Rivers Whisper

Author
Gerhard Epke

The doggone river slips by me
But whispers all of her secrets in a foreign tongue
I’ve translated from the dictionaries and listen to the words

I look at our numbers and our drawings and the sum
Does not equal my sense of magnitude of the secrets that she carries in her tongue.

Are we limited by science and these numbers and these words?
Is the answer plain to see in the stones and in the birds?
I support your efforts to quantify the fish
And it might be true that incremental expansion of our minds
Will lead us to the answer of a question we designed
But it seems worth thinking about the things that we will miss
By designing questions to which science can be applied.

What will be the next frontier of integrated thought?
Does Larry know the answer with a yin-yang on his hat?
If the things we know are a series, does it converge upon one thing
Or does it expand forever and leave the people puzzling
Over the quality of our questions and what the river sings.

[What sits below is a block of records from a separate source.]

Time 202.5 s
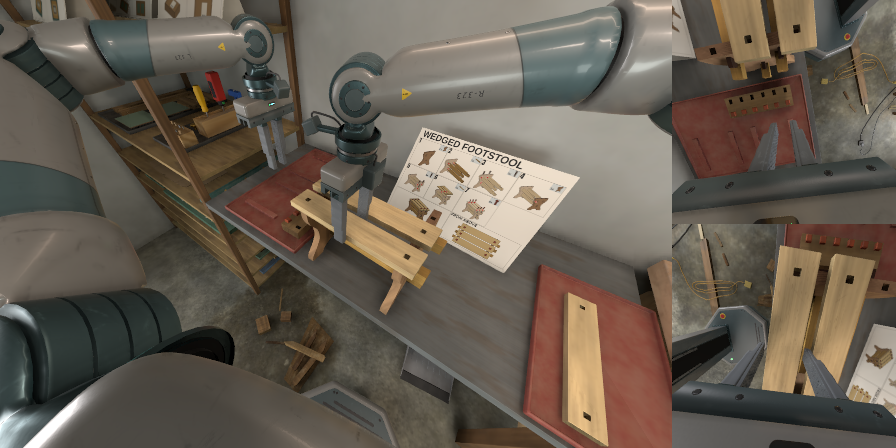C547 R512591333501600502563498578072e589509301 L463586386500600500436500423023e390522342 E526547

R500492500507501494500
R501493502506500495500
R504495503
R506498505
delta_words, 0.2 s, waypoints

Now I’m back at home, drifting off to sleep.
Six new dimensions of comprehension exist within my mind
And through struggling with numbers and maps and many words
The tables turn on my sense that we cannot ever find
A meaning to the mystery and chaos of the field.

I’m piecing together stories
of how the folds
in mother earth’s body
changed from a rainstorm a few geologic seconds ago.

That the numbers and the maps and my intuition all agree
On a story we can tell folks about the Tuolumne
Fills me back up with confidence for the institution of scientific thought
As a means of understanding nature and its ways
so I intentionally stop the filling before it reaches the top.